Дело в том, что князей Шуйских было много, и большинство из них ребята со сложными характерами, так что намутить на плаху мог любой.
– Его, – подтвердил рассказчик, – Василия Ивановича! Суд-то был самый, что ни есть справедливый, судили ото всех сословий, бояре-то за своего радели, только царского гнева боялись, помалкивали, а простой народ против боярина Васьки кричал. Потом и сам государь начал вести допрос и так все умно говорил, что люди такому острому разуму очень дивились. Востер новый царь, сразу видно, сын Грозного.
Я твердо помнил, что после свержения нынешнего царя Шуйский правил пять лет и неразумным руководством довел страну до кризиса. А теперь выходило, что его сегодня казнят.
– А ты не можешь рассказать, что происходит в Москве, – спросил я говоруна. – Я только сегодня вернулся и ничего не знаю. Чего этот Шуйский натворил?
Польщенный вниманием, знаток политики солидно кивнул головой.

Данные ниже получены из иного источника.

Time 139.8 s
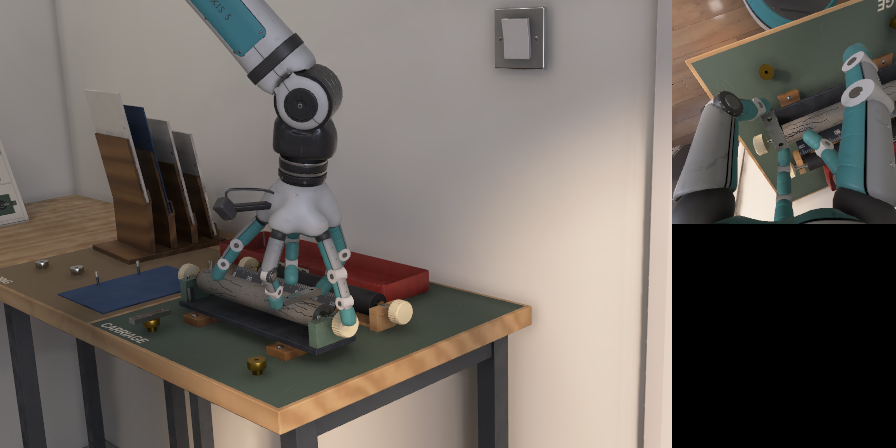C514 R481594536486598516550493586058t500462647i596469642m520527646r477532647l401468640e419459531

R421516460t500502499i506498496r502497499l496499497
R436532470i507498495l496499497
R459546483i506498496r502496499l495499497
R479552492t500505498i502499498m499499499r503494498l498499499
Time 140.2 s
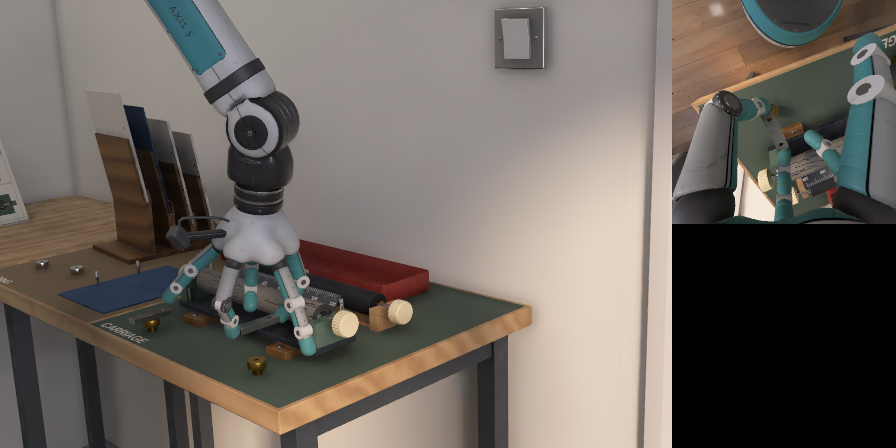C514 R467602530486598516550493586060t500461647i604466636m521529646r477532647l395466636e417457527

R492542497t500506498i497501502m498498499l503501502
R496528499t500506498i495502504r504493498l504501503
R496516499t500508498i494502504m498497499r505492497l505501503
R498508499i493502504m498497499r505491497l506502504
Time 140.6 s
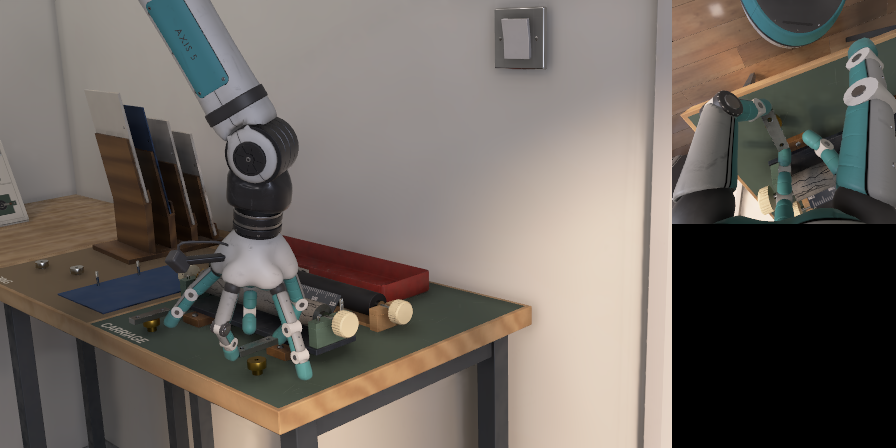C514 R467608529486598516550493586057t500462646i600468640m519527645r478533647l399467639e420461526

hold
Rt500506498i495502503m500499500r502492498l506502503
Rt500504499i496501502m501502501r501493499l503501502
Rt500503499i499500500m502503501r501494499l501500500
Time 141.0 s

– Почему не рассказать, когда дело ясное, что дело темное. Значит, было так. Когда наш государь только пришел в Москву, Васька Шуйский подговорил торгового человека Федьку Конева и Костю-лекаря народ смущать, что, мол, новый царь – не царь, а самозванец, и поручил им разглашать об этом тайно в народе. Конев-то с Костей-лекарем и пошли по кабакам и на торгах языками болтать. Только их быстро изловили и править стали. Вот они на Ваську-то и показали. А тут и поляки пришли с жалобой к царю-батюшке, что Васька Шуйский хотел поджечь посольский двор, в котором они стоят. Вот Ваську-то поймали, да и на суд повели. Государь не стал крамолу на него наводить, а отдал дело на разбор большому собору, А там, кроме духовенства и членов Думы, были и простые люди. Я тебе говорил, что из простых никто не был за Шуйского, все на него кричали?
Я подтвердил, что говорил. Тогда он продолжил:
– А потом и сам государь уличал боярина в клевете, и говорил с таким искусством и умом, что те, кто там был, пришли в изумление. Собор-то и решил, что Шуйский достоин смерти. Сегодня Васька-то с плахой и поцелуется.

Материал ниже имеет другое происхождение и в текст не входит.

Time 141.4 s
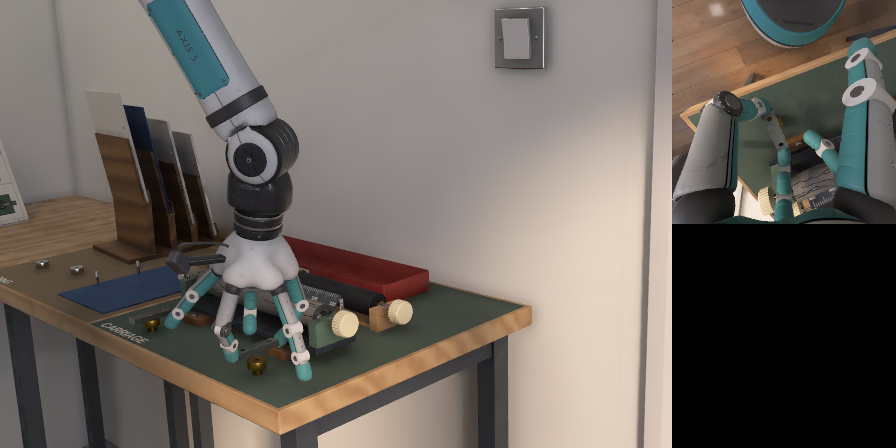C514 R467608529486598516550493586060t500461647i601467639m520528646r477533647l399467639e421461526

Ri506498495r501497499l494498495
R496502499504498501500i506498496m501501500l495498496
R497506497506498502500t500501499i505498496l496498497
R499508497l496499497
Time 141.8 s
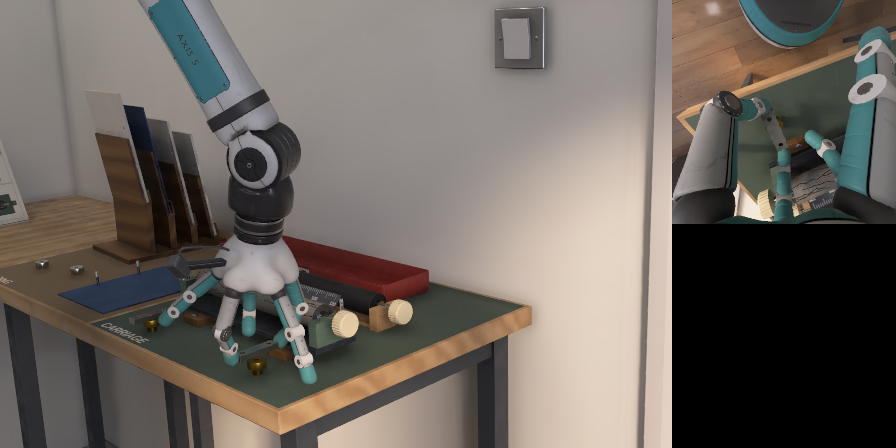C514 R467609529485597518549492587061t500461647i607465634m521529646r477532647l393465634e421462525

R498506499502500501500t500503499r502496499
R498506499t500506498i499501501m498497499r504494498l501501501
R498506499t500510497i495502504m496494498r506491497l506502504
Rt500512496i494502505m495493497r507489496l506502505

Когда рассказчик замолчал, я сказал загадочную фразу:
– Чудны дела господни и человеческие!
Посетителям новая мысль понравилась.
– Это ты правильно сказал, – подтвердил прежний рассказчик, – довольно Шуйские повластвовали, пора и честь знать.
– Они и против Годуновых замышляли, – вмешался в разговор еще один бражник.

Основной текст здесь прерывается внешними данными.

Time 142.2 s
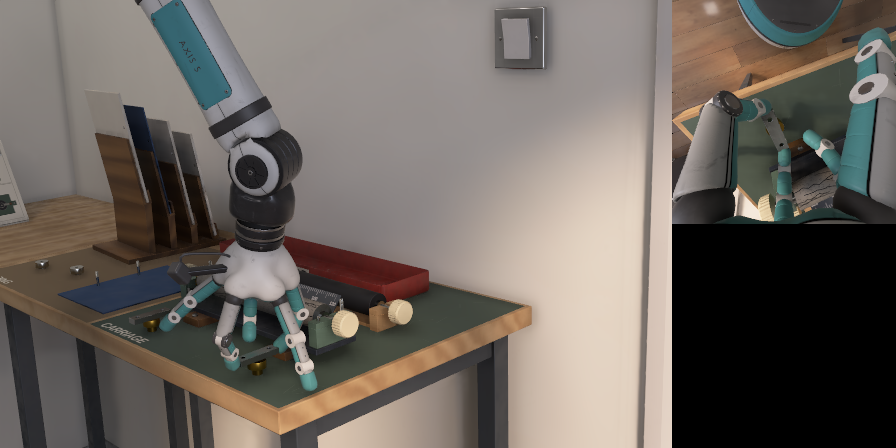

– Это так оно и есть, в Москве кто не поп, тот батька, – непонятно к чему сказал третий. – Еще бы дела не чудны! Вчера один купец так напился, что и свою избу спалил и всех соседей. А сегодня проспался и говорит, что чудо видел, вроде как явилась ему святая Варвара-мученица и велела под крышей костер развести. Вот он святой и послушался.
– Это еще что, вот под Москвой один поп живет, так он из людей бесов выгоняет. Как сам Христос. Соберет паству, помолится с ней, а потом за вожжи и давай бесов изгонять. Особенно из баб, которые потолще, выгонять старается.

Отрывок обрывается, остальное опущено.